Folha de S. Paulo


Dura lex, sed lex

Um belo dia abre-se uma fenda na divisa da Espanha com a França. A Península Ibérica começa a desprender-se da Europa e passa a navegar, solta, sem destino, pelo Oceano Atlântico.

Essa história é contada pelo escritor português José Saramago em seu romance "A Jangada de Pedra", de 1986. No livro, Saramago alude ao isolamento de Portugal e Espanha frente à consolidação da União Europeia.

A mesma história serve para exemplificar o que ocorreu em relação à América do Sul e o resto do mundo nos últimos anos.

Brasil, Argentina e Venezuela, entre outros países da região, elegeram governos de esquerda, de viés populista, que implementaram políticas sociais necessárias, financiadas pela alta dos preços das matérias primas no mercado internacional.

Por razões ideológicas, afastaram-se de governos liberais. Os processos de integração deixaram de ser prioridade política. No âmbito do Mercosul, por exemplo, suspendeu-se o Paraguai para admitir-se a Venezuela num episódio lamentável.

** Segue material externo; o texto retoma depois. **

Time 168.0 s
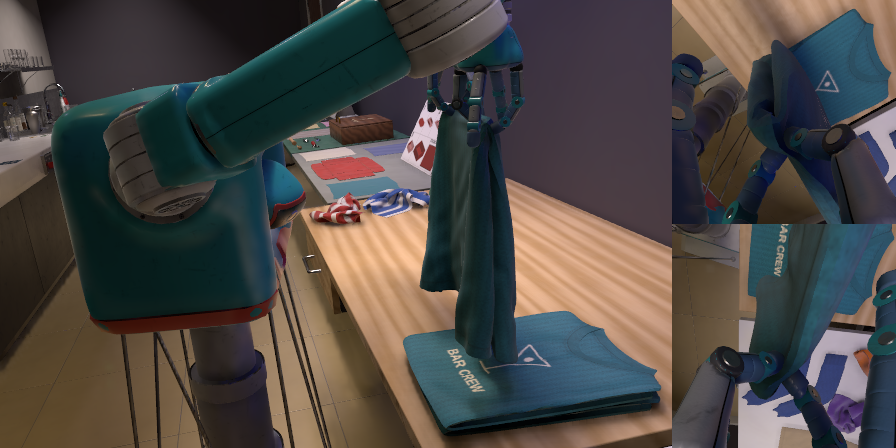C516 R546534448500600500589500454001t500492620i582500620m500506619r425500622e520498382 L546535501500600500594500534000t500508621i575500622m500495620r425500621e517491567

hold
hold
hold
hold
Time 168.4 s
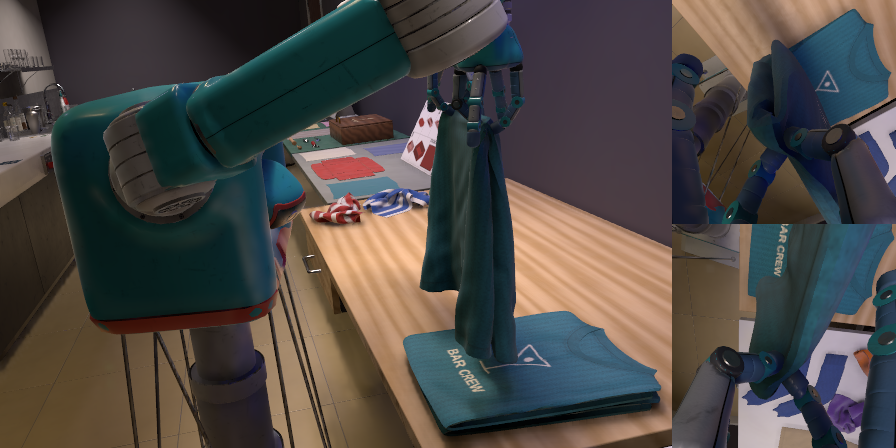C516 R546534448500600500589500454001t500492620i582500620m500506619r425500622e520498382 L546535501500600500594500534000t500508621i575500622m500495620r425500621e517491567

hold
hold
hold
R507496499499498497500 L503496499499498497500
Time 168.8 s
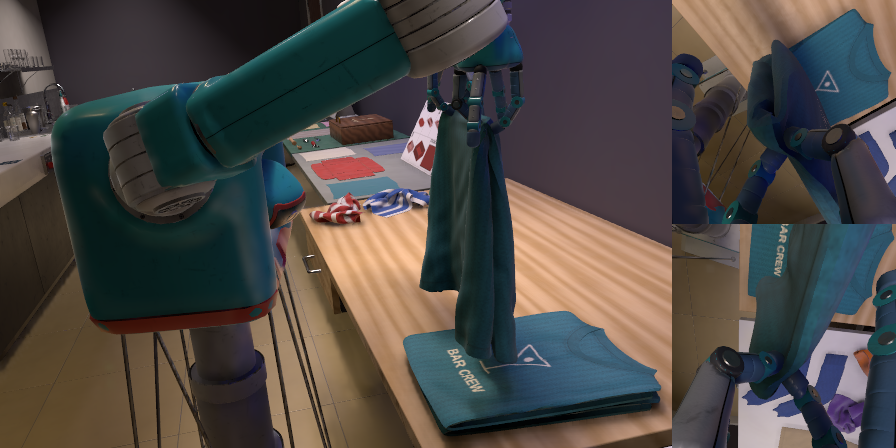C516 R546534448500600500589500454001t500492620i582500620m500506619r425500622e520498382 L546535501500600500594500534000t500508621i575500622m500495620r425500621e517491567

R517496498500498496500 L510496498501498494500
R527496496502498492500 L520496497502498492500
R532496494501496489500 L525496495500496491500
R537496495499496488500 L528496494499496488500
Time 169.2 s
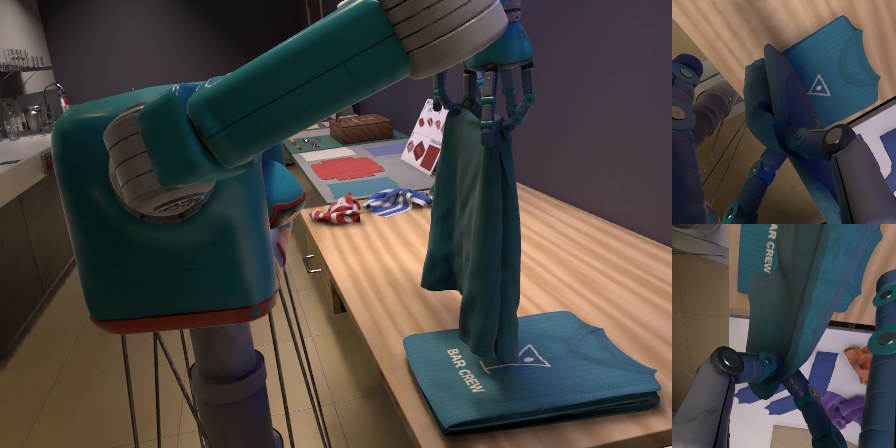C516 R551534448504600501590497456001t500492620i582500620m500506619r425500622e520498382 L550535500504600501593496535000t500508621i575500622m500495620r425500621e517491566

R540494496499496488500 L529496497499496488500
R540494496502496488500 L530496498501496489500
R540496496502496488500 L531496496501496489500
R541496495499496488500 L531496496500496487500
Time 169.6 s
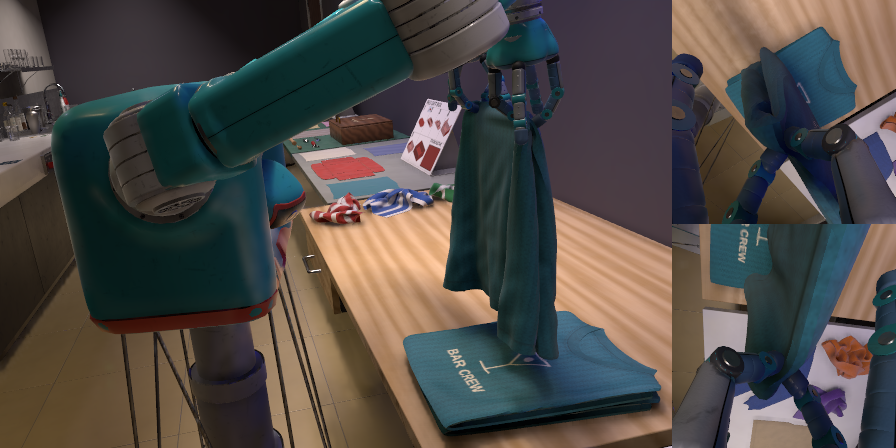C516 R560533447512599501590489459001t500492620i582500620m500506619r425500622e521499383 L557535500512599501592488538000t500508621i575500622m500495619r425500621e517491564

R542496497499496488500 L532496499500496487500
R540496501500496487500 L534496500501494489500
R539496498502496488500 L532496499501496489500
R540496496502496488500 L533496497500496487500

Diante da necessidade de apresentar proposta comum, não avançaram nas negociações para um acordo de livre comércio com a União Europeia. Todo mundo era protecionista. Os resultados em termos de integração foram baixíssimos.

O fato de a Argentina ter dado calote no sistema financeiro internacional em 2001 e de a Venezuela ter começado a prender opositores políticos não ajudou a tornar a região mais atraente aos olhos do resto do mundo.

Mas o que você faz quando tem esses companheiros de negociação? Nada. Quem ouve a retórica internacional de Nicolás Maduro e Cristina Kirchner pode bem imaginar a dificuldade de negociar contra tanta manipulação e ressentimento.

O mundo é sempre apresentado como conspirador. Somos "nós" contra "eles". A desculpa para essa posição defensiva é proteger a economia, a indústria, o mercado. Mas proteger para quem? Para os financiadores de campanha de cada dia?

Esse modelo protecionista populista, corrupto e fiscalmente irresponsável, se esgotou. Basta ver as perspectivas negativas das economias argentina, brasileira e venezuelana.

Por outro lado, países da região que resolveram fazer o movimento contrário e se liberalizar apresentam perspectivas econômicas positivas, como o Chile e o Peru, que criaram, junto com a Colombia e o México, a Aliança do Pacífico.

O sinal político mais forte desse esgotamento é a eleição pelos argentinos, neste fim de semana, de um presidente de centro-direita, Mauricio Macri. A articulação diplomática Caracas-Planalto-Casa Rosada ruiu. Já era tempo.

No próximo dia 6, haverá eleições parlamentares na Venezuela. O governo venezuelano cria problemas para a presença de observadores internacionais, e o presidente Maduro disse na imprensa que não respeitará os resultados das urnas caso a oposição vença.

Ainda em campanha, Macri criticou a forma como se deu a entrada da Venezuela no Mercosul. Nesta segunda (23), anunciou que, caso as eleições não sejam limpas e os líderes de oposição, soltos, invocará a cláusula democrática do acordo para pedir a suspensão da Venezuela.

O presidente Macri está correto. O governo brasileiro deveria seguir seu exemplo. Associar-se a Nicolás Maduro é uma furada ética e pragmática. E, além disso, dura lex, sed lex. A lei é dura, mas é lei. A cláusula democrática do Mercosul serve para isso mesmo: suspender governo autoritário posando de bonzinho.